Biosilica formation in spicules of the sponge Suberites domuncula: Synchronous expression of a gene cluster

• Published in: Genomics (San Diego, Calif.) Vol. 85; no. 6; pp. 666 - 678
• Main Authors: Schröder, Heinz C., Perovic-Ottstadt, Sanja, Grebenjuk, Vladislav A., Engel, Sylvia, Müller, Isabel M., Müller, Werner E.G.
• Format: Journal Article
• Language: English
• Published: United States Elsevier Inc 01.06.2005
• Subjects: Animals; Base Sequence; Cathepsins - biosynthesis; Cathepsins - genetics; Enzymes - biosynthesis; Enzymes - genetics; Gene cluster; Gene Expression Regulation - drug effects; Gene Expression Regulation - physiology; Molecular Sequence Data; Morphogenesis; Porifera; Silicatein; Silicic Acid - pharmacology; Spicules; Sponges; Suberites - genetics; Suberites - physiology; Suberites - ultrastructure; Suberites domuncula; Morphogenesis; Gene cluster; Sponges; Suberites domuncula; Silicatein; Spicules
• ISSN: 0888-7543; 1089-8646
• DOI: 10.1016/j.ygeno.2005.02.005

The formation of spicules is a complicated morphogenetic process in sponges (phylum Porifera). The primmorph system was used to demonstrate that in the demosponge Suberites domuncula the synthesis of the siliceous spicules starts intracellularly and is dependent on the concentration of silicic acid. To understand spicule formation, a cluster of genes was isolated. In the center of this cluster is the silicatein gene, which codes for the enzyme that synthesizes spicules. This gene is flanked by an ankyrin repeat gene at one side and by a tumor necrosis factor receptor-associated factor and a protein kinase gene at the other side.
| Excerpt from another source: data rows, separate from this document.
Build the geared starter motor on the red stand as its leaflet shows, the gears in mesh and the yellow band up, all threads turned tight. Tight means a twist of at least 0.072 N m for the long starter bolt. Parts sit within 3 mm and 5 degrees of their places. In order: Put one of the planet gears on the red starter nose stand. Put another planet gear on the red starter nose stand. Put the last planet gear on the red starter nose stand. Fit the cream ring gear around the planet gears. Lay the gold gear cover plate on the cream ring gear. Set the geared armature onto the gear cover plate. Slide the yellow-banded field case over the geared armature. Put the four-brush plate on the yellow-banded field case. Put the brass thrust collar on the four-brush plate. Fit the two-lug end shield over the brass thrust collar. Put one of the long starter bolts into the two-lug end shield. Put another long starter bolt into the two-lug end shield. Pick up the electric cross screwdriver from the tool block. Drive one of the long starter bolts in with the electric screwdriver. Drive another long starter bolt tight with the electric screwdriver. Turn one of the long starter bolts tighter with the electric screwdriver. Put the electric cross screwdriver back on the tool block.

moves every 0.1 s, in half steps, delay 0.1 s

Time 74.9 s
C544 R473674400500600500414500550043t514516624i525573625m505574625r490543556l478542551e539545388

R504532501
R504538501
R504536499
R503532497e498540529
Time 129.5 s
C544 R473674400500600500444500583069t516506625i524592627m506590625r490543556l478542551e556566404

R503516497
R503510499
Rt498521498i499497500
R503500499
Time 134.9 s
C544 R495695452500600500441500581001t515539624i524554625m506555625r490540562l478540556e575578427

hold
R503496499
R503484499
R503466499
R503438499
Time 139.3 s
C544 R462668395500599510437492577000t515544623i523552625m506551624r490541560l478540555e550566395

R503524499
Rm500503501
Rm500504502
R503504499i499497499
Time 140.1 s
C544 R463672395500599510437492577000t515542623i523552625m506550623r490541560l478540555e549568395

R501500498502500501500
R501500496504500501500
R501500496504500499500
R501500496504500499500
All genes are strongly expressed in primmorphs and intact animals after exposure to silicic acid, and this expression is restricted to those areas where the spicule formation starts or where spicules are maintained in the animals. Our observations suggest that in S. domuncula a coordinated expression of physically linked genes is essential for the synthesis of the major skeletal elements.